Sunday, July 28, 2013

The Act of Killing





If there’s anything worse than a dumb documentary, it’s a dumb pseudo-documentary, and that’s what Joshua Oppenheimer’s “The Act of Killing” is. Oppenheimer became buddy-buddy with two Indonesian death squad members who helped the army kill more than a million Chinese immigrants and alleged communists during the military coup of 1965. He asks them to recreate some of the murders on film, in whatever manner they choose, and these guys, who view themselves in the mold of Serpico and Scarface, choose to do so in the form of an outrĂ© mash-up of spaghetti Westerns with “Priscilla, Queen of the Desert.” 

They have a hard time enlisting locals to play in these reenactments, for several reasons. First and foremost, the men are still feared members of Indonesia’s 3-million-strong paramilitary organization, a major (and completely corrupt) force in a society where for half a century might has made right. Second, many of the locals’ parents and family members were the men’s actual victims. And third, the god-awful movie the guys think they’re making leaves many of the locals laughing at the periphery of the frame. 

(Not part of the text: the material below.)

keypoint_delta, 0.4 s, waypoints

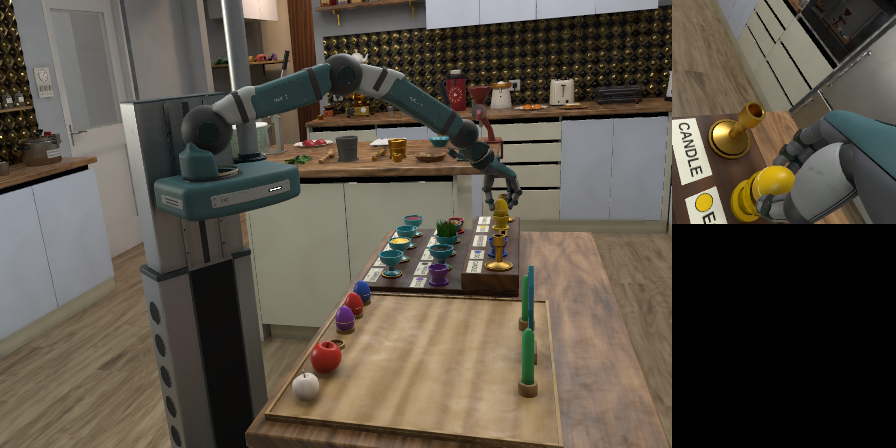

“The Act of Killing” put me to sleep in the middle of the afternoon. Eventually, I couldn’t take one more twenty-minute segment that begins with the men citing their supposed cinematic influences (mostly movies that came out ten years after their actual atrocities – a slipup Oppenheimer doesn’t even mention, let alone call them on) and ends with one of them made up as a giant female fish watching while six mermaids hula out of an abandoned airship.

It’s a documentary devoid of sociopolitical context. Someone whose only knowledge of Indonesia came from the film couldn’t tell you why the death squads targeted the Chinese and the communists, the country’s current form of government, the role of the military and paramilitary, or anything about Indonesia’s Islamism or its world’s-largest Muslim population. Its insights are limited to the depravity of its subjects and the idea that the winners write history and determine who committed war crimes. Fine, we get it.